If we fail to see the miracle of another human being, then we just demean ourselves. It is our own humanity that we destroy.

So today I am taking Voltaire’s advice and working to create something beautiful, not for one particular set of humans, but something to be shared and enjoyed by all. As Candide eventually figured out, sometimes you just need to tend your garden.

Hit lit wit bit pit nit fit

Have you ever read something that was simply too clever? I mean, were you ever immersed in a popular and well-reviewed novel when, out of nowhere, one particular phrase caught your eye simply because of its extreme wit or elegant construction?

For me, this is not necessarily a good thing. Finding my attention drawn too much to an individual phrase or sentence can yank me clear out of an otherwise good read.

At such moments, I tend to feel that greater cleverness in writing is not always better. I like it better when the writing is good in that more difficult but less showy way: When each part subsumes itself to the whole, thereby supporting an experience of maximum immersion.

It’s an easy pit to fall into.

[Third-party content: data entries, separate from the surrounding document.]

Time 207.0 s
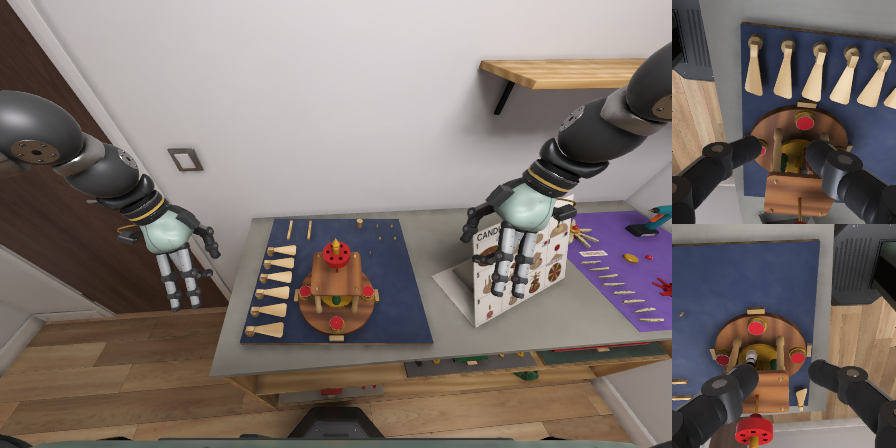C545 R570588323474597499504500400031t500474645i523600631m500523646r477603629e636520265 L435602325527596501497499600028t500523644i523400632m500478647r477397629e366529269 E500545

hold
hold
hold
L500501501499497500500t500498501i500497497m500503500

After all, who doesn’t love a well-turned phrase?

Still, as Arthur Quiller-Couch once sensibly advised: “Murder your darlings.”1

Alas, I somehow managed to violate that rule in the very title of this post. So I guess it’s time to quit this hit lit wit bit pit nit fit.2


1. Quiller-Couch, A., On the Art of Writing, University of Cambridge, 1916.
2. Op. cit.

Productivity measured in BTU/hr

It has been exceedingly hot here in NYC. And we are not alone. I understand that something similar has been transpiring up and down this Eastern coastline.

Fortunately, we work in a University that is very good at providing air conditioning. I think it is not a coincidence that so many people are here in the lab, working away during the summer break.

I suspect this is part of a larger trend: people who choose to work longer hours in air conditioned offices on a super hot summer day. I suspect that for every BTU/hr spent on air conditioning, summer office productivity rises by a quantifiable amount.

I wonder whether anybody has ever calculated the positive effects of office air conditioning on summer productivity.